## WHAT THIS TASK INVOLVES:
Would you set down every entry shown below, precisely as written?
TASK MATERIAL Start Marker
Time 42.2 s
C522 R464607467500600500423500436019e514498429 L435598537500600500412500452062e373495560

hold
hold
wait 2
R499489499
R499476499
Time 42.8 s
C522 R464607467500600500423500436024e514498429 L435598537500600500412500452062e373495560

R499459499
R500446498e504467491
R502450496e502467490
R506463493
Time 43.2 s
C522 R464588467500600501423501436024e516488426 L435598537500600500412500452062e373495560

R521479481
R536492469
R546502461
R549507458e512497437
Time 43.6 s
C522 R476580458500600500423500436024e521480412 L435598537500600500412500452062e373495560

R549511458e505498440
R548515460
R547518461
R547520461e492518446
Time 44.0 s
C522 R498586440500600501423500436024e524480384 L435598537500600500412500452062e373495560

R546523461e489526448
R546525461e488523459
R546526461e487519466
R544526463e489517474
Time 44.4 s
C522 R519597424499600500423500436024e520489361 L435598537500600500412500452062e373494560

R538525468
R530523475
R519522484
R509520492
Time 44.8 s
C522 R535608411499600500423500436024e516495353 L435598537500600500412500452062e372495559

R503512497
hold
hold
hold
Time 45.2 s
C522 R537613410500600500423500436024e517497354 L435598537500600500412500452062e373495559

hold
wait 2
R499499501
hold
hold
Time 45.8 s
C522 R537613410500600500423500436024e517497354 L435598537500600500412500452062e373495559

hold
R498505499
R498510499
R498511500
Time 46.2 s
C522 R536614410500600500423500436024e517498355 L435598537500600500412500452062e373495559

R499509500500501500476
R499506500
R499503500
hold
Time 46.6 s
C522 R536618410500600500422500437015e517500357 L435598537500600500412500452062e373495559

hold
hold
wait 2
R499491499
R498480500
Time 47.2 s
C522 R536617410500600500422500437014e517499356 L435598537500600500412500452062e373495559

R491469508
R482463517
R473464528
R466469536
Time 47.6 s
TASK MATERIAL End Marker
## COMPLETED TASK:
Time 42.2 s
C522 R464607467500600500423500436019e514498429 L435598537500600500412500452062e373495560

hold
hold
wait 2
R499489499
R499476499
Time 42.8 s
C522 R464607467500600500423500436024e514498429 L435598537500600500412500452062e373495560

R499459499
R500446498e504467491
R502450496e502467490
R506463493
Time 43.2 s
C522 R464588467500600501423501436024e516488426 L435598537500600500412500452062e373495560

R521479481
R536492469
R546502461
R549507458e512497437
Time 43.6 s
C522 R476580458500600500423500436024e521480412 L435598537500600500412500452062e373495560

R549511458e505498440
R548515460
R547518461
R547520461e492518446
Time 44.0 s
C522 R498586440500600501423500436024e524480384 L435598537500600500412500452062e373495560

R546523461e489526448
R546525461e488523459
R546526461e487519466
R544526463e489517474
Time 44.4 s
C522 R519597424499600500423500436024e520489361 L435598537500600500412500452062e373494560

R538525468
R530523475
R519522484
R509520492
Time 44.8 s
C522 R535608411499600500423500436024e516495353 L435598537500600500412500452062e372495559

R503512497
hold
hold
hold
Time 45.2 s
C522 R537613410500600500423500436024e517497354 L435598537500600500412500452062e373495559

hold
wait 2
R499499501
hold
hold
Time 45.8 s
C522 R537613410500600500423500436024e517497354 L435598537500600500412500452062e373495559

hold
R498505499
R498510499
R498511500
Time 46.2 s
C522 R536614410500600500423500436024e517498355 L435598537500600500412500452062e373495559

R499509500500501500476
R499506500
R499503500
hold
Time 46.6 s
C522 R536618410500600500422500437015e517500357 L435598537500600500412500452062e373495559

hold
hold
wait 2
R499491499
R498480500
Time 47.2 s
C522 R536617410500600500422500437014e517499356 L435598537500600500412500452062e373495559

R491469508
R482463517
R473464528
R466469536
Time 47.6 s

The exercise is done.